While Google’s DDA is a significant improvement over prior models, it is still a small component of a Google-centric platform. Along with many advantages, Google’s DDA is not without shortcomings.

  • Data Requirements: The DDA model requires a significant amount of data to function effectively. Smaller businesses or those with low traffic volumes may struggle to meet these data requirements, limiting the model’s usefulness.
  • Complexity: The DDA model’s algorithmic nature makes it more complex than traditional rule-based models. This can make it difficult for some users to understand and interpret the results. For example, multiple reports reveal attribution in different ways, creating interpretation challenges. Additionally, GA4 uses different dimensions for traffic sources (e.g, First User Source, Session Source, Source).  Each dimension provides different results for brand data.
  • Limited to Google Ecosystem: While the DDA model does an excellent job of attributing credit within the Google ecosystem, it may not fully account for interactions on other platforms or offline touchpoints. This could potentially lead to an incomplete understanding of the customer journey.
  • Black Box Modeling: DDA’s opaque system of attribution does not expose how calculations operate in a given conversion journey. As a result, marketers cannot identify how clicks and interactions are calculated to measure impact. 
  • Aggregate/Sampled Data: GA4 uses data sampling and machine learning to better connect touchpoints to conversions. Moreover, data is most often provided in aggregate, making it difficult to extract specific journey information for analysis. 

While the advantages of GA4’s DDA are tempered by the drawbacks, today’s marketers no longer need to depend on Google or channel partners for attribution clarity.

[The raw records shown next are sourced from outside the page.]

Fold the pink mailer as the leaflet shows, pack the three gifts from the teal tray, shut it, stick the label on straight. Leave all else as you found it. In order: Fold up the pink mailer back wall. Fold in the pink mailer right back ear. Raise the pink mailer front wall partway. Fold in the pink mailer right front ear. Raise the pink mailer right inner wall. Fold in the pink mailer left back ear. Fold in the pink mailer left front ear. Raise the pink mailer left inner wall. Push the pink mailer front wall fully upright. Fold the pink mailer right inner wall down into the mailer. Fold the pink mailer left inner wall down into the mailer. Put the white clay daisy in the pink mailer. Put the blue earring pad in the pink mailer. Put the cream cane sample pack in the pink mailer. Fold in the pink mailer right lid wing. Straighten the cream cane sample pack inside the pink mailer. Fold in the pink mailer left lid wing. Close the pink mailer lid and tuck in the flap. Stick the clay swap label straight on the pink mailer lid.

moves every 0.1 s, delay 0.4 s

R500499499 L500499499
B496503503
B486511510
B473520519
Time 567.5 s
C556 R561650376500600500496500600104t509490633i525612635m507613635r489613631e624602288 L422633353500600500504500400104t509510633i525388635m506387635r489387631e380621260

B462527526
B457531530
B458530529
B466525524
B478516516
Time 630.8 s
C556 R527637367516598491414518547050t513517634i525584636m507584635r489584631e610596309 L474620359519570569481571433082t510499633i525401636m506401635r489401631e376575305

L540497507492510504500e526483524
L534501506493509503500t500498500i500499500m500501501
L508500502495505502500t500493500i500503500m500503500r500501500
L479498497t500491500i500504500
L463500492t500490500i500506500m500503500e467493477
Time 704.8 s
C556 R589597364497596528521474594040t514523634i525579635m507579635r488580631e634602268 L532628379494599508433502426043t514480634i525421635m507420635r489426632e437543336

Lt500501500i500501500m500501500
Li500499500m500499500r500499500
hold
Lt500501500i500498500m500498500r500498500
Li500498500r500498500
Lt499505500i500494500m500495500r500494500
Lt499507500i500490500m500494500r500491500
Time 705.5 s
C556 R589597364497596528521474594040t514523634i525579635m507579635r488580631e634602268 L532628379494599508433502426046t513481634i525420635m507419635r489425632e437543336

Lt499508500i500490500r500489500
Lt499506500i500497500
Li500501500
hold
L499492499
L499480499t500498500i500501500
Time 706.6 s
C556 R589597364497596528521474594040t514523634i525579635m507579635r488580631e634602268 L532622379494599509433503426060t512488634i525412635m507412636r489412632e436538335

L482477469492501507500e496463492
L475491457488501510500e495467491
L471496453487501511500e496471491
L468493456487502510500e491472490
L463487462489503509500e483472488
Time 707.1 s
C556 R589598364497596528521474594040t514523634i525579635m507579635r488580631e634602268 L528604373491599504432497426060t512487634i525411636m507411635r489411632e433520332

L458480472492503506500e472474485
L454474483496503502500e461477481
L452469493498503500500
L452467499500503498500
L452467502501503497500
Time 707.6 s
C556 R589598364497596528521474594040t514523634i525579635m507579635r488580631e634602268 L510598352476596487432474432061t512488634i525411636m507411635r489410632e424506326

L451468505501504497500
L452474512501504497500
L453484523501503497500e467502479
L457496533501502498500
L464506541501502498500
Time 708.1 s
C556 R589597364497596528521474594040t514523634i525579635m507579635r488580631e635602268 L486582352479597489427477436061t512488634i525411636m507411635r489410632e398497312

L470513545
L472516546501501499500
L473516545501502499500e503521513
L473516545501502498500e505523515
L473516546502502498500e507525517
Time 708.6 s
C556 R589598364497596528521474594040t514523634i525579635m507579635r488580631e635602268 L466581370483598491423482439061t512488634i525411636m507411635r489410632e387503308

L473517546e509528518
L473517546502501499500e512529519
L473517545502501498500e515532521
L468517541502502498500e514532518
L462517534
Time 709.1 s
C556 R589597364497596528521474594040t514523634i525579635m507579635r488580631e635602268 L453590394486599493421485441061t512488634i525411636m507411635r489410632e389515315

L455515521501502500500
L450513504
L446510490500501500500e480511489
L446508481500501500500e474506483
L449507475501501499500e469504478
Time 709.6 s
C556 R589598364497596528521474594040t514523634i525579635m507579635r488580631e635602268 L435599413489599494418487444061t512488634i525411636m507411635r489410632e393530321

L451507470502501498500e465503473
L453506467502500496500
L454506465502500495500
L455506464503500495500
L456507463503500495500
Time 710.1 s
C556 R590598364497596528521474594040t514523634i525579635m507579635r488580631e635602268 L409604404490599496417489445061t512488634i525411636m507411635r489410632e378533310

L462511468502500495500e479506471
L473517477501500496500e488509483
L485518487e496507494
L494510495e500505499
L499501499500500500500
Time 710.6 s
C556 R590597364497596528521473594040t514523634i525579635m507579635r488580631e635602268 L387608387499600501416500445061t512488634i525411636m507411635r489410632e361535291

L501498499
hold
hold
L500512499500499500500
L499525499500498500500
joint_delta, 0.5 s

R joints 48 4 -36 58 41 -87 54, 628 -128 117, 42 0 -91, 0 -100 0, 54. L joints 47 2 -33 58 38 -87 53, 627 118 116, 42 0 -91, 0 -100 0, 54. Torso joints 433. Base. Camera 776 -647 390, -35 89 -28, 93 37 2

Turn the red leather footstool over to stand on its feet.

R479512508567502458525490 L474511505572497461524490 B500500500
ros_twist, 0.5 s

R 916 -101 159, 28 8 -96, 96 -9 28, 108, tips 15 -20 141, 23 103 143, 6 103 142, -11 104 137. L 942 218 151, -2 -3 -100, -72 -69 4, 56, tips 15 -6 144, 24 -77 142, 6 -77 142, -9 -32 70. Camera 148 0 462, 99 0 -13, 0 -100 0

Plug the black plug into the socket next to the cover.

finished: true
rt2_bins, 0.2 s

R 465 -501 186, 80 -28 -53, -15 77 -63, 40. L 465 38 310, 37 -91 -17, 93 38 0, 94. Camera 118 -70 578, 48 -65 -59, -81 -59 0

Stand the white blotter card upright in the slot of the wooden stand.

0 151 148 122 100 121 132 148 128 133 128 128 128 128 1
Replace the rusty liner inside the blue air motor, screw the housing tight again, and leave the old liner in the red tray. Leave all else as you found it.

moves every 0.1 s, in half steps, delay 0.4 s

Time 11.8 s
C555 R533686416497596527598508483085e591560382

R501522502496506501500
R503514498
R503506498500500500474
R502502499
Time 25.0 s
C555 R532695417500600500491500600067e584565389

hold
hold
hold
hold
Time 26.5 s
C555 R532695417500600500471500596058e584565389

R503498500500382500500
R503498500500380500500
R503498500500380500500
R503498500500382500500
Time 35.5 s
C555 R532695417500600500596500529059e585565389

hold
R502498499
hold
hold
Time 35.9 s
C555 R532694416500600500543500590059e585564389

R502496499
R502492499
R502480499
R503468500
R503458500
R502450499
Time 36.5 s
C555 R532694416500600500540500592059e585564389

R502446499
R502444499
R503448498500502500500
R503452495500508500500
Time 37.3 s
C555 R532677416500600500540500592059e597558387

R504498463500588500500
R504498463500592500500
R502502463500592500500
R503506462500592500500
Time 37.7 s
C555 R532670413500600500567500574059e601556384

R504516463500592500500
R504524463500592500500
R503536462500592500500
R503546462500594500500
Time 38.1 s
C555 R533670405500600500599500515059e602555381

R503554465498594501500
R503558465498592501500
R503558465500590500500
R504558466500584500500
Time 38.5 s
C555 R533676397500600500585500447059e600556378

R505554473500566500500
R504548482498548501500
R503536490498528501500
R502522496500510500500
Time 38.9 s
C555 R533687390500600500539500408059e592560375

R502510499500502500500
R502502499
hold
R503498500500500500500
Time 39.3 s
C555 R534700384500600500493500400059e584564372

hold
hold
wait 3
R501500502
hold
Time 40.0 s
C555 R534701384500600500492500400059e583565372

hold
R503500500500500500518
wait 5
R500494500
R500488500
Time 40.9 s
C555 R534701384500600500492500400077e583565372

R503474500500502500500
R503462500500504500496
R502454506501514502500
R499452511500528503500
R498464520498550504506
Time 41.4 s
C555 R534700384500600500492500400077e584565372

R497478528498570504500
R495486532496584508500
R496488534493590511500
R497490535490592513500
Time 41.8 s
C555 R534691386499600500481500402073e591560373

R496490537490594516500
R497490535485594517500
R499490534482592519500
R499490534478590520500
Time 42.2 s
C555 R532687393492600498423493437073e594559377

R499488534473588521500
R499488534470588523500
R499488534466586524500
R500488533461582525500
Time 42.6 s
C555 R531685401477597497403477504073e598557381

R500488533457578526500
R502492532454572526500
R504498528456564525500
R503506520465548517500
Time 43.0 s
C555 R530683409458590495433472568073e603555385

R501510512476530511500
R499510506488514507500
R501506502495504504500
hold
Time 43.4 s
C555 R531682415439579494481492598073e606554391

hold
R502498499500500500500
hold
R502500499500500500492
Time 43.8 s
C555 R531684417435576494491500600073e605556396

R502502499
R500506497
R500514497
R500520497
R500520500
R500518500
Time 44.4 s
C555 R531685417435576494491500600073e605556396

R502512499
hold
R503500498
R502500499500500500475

Arcalea’s Galileo is a full-funnel omni path attribution platform that multiplies insights and revenue.

Conclusion

In an era where customers interact with businesses through a variety of touchpoints, the importance of a sophisticated and accurate attribution model cannot be overstated. Google Analytics’ Data-Driven Attribution model offers a potent solution, leveraging machine learning to provide a more holistic and nuanced understanding of the customer journey.

However, like all tools, it has its limitations. It’s essential for businesses to understand these limitations and consider them in the context of their unique needs and circumstances. Brands with sophisticated marketing mixes or with the need to activate data across platforms should consider full-path, transparent multi-touch (MTA) solutions.